10 multi-wire saw, 11a work support, 11b work support, 12a, 12b, 12c guide roller, 13 slurry nozzle, 21 saw wire row, 22 saw wire, 30 group III nitride crystal, 30f orientation flat surface, 30g Ga atom surface , 30n N atom surface, 31 group III nitride crystal substrate.

Claims

[Correction 09.07.2012 based on Rule 91]
A step (S1) of preparing a group III nitride crystal (30), and a group III nitride crystal substrate (31) by slicing the group III nitride crystal (30) using a saw wire (22) Producing step (S2),
The saw wire (22) has a carbon concentration of 0.90 to 0.95% by mass, a silicon concentration of 0.12 to 0.32% by mass, and a manganese concentration of 0.40 to 0.4% by mass. 90% by mass or less, phosphorus concentration is 0.025% by mass or less, sulfur concentration is 0.025% by mass or less, and copper concentration is 0.20% by mass or less, and the diameter of the saw wire (22) is 0.00. The tensile breaking strength of the saw wire (22) is higher than 4200 N / mm 2 at 07 mm or more and less than 0.16 mm, and the curled diameter of the saw wire (22) is 400 mm or more,
When slicing the group III nitride crystal (30), the saw wire (22) is applied with a tension of 50% to 65% of the breaking tension of the saw wire (22). A method for manufacturing a physical crystal substrate.

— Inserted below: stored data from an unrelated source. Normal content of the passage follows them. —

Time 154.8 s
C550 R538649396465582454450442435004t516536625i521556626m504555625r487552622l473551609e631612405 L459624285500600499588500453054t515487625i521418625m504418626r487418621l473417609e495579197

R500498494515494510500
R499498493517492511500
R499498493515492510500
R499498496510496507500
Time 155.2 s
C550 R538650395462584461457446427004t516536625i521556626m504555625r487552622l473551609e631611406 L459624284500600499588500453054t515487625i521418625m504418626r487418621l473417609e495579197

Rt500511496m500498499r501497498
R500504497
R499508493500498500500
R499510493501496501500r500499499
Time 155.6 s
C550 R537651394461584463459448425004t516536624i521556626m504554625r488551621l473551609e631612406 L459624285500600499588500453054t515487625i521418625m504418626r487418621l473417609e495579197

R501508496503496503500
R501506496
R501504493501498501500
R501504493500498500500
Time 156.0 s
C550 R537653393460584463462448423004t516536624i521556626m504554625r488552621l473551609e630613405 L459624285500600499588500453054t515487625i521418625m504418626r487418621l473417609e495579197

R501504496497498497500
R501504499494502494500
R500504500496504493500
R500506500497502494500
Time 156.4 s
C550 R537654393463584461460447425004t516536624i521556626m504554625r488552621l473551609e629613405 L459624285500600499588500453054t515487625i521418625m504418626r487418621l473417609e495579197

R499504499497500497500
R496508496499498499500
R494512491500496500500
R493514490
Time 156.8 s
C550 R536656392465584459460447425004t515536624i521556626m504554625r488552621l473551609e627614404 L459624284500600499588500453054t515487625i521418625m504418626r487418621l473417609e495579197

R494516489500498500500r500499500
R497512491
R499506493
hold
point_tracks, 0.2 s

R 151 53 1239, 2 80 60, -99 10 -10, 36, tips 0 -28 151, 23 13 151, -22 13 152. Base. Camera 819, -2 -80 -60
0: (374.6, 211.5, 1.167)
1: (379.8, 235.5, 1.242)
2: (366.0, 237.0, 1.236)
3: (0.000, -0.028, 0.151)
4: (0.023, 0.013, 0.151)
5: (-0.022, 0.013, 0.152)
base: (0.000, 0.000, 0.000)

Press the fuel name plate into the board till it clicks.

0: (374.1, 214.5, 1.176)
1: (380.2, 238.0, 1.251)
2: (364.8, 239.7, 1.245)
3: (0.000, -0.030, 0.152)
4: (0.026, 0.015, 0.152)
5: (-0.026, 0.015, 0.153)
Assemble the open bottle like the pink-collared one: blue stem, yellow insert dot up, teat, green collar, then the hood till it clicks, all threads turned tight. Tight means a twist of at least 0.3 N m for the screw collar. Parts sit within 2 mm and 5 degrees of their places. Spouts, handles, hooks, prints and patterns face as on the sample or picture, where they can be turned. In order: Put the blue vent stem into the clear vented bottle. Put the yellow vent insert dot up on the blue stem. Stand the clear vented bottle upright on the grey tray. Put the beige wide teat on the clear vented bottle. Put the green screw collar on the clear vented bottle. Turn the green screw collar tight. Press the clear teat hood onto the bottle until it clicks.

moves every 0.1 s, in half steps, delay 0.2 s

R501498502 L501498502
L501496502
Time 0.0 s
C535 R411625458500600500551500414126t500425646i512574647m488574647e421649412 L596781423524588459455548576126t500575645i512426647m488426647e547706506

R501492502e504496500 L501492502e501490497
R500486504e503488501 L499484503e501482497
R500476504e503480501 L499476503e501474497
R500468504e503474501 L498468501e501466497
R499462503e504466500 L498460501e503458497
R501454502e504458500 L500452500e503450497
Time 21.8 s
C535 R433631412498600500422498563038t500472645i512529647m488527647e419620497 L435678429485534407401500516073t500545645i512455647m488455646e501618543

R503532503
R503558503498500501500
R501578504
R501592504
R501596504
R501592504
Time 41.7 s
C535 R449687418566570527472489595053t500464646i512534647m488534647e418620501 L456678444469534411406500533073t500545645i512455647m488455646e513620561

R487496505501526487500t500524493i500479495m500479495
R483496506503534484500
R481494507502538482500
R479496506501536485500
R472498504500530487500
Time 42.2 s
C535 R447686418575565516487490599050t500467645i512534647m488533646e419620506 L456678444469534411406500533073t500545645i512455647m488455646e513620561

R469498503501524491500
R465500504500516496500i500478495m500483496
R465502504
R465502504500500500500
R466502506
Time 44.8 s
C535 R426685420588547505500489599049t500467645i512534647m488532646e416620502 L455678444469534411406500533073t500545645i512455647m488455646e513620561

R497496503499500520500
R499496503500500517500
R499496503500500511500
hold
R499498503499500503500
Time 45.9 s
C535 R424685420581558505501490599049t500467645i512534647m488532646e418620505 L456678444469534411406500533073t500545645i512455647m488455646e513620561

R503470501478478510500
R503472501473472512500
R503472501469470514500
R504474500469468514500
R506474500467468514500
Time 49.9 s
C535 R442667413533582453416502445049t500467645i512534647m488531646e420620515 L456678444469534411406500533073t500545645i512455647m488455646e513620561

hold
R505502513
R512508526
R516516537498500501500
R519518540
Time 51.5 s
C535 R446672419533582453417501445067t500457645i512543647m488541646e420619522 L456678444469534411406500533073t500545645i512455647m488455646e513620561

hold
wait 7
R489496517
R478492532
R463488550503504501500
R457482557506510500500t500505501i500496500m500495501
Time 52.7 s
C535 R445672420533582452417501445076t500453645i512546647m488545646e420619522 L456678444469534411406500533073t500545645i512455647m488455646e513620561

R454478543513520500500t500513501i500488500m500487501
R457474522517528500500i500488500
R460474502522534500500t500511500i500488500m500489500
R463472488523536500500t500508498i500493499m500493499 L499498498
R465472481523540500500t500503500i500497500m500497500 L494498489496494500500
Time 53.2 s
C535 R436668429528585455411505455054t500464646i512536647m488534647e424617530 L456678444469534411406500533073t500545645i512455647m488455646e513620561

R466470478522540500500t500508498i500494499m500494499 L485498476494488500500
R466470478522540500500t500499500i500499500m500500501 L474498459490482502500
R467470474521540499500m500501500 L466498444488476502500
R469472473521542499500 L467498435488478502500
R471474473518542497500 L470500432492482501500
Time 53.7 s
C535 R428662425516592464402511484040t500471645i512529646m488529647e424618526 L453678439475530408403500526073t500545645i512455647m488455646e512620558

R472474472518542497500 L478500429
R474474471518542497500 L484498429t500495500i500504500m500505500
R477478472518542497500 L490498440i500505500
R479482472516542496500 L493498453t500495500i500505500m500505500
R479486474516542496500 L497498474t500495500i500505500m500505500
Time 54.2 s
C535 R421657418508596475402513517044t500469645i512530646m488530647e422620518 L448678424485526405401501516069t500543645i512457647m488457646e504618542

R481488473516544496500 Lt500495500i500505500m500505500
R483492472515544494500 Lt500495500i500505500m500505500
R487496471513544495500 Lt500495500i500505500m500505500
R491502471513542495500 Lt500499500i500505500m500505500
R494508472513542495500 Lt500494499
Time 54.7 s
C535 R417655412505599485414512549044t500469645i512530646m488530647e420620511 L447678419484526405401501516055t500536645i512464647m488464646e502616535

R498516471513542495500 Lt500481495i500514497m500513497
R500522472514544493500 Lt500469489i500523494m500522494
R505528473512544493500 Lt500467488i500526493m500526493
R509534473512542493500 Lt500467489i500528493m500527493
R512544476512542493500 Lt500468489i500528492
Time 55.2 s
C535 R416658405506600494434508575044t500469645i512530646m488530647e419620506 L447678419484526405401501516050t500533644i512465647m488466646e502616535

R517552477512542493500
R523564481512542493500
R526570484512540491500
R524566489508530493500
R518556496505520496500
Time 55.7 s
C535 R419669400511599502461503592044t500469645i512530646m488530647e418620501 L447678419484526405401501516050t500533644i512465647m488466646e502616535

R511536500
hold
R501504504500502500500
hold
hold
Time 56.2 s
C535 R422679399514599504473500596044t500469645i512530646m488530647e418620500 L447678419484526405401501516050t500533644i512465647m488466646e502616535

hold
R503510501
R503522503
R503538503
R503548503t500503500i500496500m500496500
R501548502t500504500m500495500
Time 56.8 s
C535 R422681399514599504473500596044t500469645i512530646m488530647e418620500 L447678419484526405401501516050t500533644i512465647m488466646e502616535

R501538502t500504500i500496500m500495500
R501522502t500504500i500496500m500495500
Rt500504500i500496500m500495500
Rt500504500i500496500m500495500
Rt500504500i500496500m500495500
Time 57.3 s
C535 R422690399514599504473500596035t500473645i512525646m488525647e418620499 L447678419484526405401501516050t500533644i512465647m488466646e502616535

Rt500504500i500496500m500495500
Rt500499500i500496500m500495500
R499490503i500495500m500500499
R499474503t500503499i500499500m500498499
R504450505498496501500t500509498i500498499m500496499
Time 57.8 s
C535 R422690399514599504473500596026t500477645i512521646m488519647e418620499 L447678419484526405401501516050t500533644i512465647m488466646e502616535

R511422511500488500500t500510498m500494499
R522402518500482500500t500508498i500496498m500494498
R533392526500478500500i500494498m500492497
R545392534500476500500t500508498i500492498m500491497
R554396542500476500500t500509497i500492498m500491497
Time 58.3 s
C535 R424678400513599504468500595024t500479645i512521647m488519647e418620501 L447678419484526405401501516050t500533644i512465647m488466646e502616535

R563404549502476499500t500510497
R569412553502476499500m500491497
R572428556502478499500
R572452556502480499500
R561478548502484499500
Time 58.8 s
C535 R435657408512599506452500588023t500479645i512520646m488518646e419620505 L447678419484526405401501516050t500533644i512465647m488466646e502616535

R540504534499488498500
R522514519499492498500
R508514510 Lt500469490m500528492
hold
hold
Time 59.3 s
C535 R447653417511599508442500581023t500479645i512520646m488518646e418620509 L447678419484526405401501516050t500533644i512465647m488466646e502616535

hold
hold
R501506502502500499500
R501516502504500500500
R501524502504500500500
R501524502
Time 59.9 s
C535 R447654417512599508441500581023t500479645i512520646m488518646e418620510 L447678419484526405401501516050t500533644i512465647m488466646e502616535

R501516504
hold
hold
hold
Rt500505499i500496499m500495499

[Correction 09.07.2012 based on Rule 91]
The method for producing a group III nitride crystal substrate according to claim 1, wherein the saw wire (22) has a diameter of 0.07 mm or more and 0.10 mm or less.
The method of manufacturing a group III nitride crystal substrate according to claim 1, wherein the surface of the steel wire of the saw wire (22) is plated with brass.
The method for producing a group III nitride crystal substrate according to claim 1, wherein the thickness of the group III nitride crystal substrate (31) is not less than 200 µm and not more than 350 µm.
[Correction 09.07.2012 based on Rule 91]
Carbon concentration is 0.90% by mass or more and 0.95% by mass or less, Silicon concentration is 0.12% by mass or more and 0.32% by mass or less, Manganese concentration is 0.40% by mass or more and 0.90% by mass or less, Phosphorus concentration 0.025% by mass or less, a sulfur concentration of 0.025% by mass or less and a copper concentration of 0.20% by mass or less, including a steel wire,
A saw wire in which the diameter of the saw wire (22) is 0.07 mm or more and less than 0.16 mm, the tensile breaking strength of the saw wire (22) is higher than 4200 N / mm 2 , and the curled diameter of the saw wire (22) is 400 mm or more.
[Correction 09.07.2012 based on Rule 91]
The saw wire according to claim 5, wherein a diameter of the saw wire (22) is not less than 0.07 mm and not more than 0.10 mm.
The saw wire according to claim 5, wherein the surface of the steel wire is plated with brass.